Summary of Modeling Strategy

Introduction

The Hackathon is intended for the purpose of making predictions on the dataset that has NYC data of COVID-19 case count along with death and hospitalization count. We will predict the hospitalization count of ten days using machine learning models. We aim to find the best fit model which will provide us with accurate results and visualizations that support our predictions.

Analysis

Data set

For this XN HACKATHON Project, we have used COVID-19 data for New York City [2]. The data starts from 29th February 2020 to 27th May 2020. Our goal is to use a machine learning model in R in order to predict the Hospitalized Counts for a 10-day timeframe - 7th April 2020 to 16th April 2020.

Input Dataset

Dependency Management

The code execution has a dependency on R programming language and R studio. Kindly refer to the below README.txt document for detailed instructions.

README.txt

Data Correlation

To view the association between the response and independent variables, we generated the following graph:

The graph shows highest correlation between hospitalized count and case count. Higher the cases, more people are hospitalized with a correlation of 95.7%. While death count also has a high correlation with hospitalization count but less as compared to case count. The density plots show a decreasing trend in overall for all 3 attributes. The least correlation is between corona cases and deaths with a value of 76.9%. It means, not all patients who have tested positive for corona-virus died; few might have recovered.

Data Partitioning

To perform prediction analysis, we split the data into training and test datasets. The training dataset is created using the initial 38 rows that are from 29th Feb - 6th April 2020, and the test dataset includes the next 10-day's prediction.

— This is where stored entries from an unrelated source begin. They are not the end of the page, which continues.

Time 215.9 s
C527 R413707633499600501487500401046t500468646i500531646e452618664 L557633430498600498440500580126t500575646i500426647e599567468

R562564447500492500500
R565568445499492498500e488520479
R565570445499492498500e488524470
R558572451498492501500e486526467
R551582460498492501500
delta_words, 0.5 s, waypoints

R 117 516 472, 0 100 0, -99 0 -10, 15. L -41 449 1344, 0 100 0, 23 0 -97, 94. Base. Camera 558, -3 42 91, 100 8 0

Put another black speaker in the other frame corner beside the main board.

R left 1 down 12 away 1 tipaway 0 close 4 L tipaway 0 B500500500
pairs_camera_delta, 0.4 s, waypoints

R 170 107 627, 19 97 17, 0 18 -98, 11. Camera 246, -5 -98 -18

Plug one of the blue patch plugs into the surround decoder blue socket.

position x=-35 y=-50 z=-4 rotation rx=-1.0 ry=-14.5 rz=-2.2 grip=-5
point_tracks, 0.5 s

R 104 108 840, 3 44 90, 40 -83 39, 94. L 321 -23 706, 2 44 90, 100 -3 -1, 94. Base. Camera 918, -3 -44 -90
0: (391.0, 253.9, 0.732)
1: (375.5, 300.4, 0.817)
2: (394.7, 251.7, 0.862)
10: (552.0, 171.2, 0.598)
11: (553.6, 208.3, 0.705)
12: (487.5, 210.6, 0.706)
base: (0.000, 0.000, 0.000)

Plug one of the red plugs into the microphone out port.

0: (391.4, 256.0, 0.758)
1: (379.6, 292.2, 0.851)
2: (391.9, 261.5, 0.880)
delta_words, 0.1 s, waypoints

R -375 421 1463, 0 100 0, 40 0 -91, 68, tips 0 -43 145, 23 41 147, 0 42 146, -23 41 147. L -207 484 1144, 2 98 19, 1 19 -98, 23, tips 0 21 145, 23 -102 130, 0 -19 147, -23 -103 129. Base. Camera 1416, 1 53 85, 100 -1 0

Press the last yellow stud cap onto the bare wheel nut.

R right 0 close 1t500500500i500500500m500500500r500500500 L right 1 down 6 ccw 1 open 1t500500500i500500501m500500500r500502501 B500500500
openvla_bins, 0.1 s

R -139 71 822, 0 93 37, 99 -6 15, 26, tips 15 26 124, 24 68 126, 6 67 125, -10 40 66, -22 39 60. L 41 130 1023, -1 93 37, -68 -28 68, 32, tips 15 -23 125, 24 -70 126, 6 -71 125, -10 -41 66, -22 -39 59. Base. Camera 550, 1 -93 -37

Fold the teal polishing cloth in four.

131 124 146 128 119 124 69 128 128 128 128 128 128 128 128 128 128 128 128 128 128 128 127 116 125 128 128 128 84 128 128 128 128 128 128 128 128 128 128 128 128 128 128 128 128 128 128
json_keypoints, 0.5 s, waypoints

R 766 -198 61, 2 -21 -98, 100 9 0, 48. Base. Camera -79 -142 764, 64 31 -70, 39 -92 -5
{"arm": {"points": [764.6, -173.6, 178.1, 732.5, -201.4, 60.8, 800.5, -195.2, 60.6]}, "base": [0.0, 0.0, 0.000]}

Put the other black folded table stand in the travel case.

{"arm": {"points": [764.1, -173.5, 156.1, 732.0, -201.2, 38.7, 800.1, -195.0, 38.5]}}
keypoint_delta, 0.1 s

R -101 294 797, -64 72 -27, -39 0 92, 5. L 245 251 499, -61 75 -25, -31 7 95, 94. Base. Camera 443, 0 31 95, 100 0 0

Data Modeling and Prediction

To analyze our data, we used 3 modeling strategies- ARIMA, Random Forest, and Generalized Linear Regression Model. To check the accuracy of the models, we have used 3 measures that are Residual Mean Square Error (RMSE), R-squared (R2), and Mean Absolute Percentage Error (MAPE).

1**. ARIMA**

To perform time-series analysis we used the Auto-Regressive Integrated Moving Average (ARIMA) method. ARIMA is a class model that captures the temporal nature of the data. Our data set is non-stationary i.e. it includes date, on which our prediction relies. This model can be used as a statistical evidence to carry out appropriate forecasting.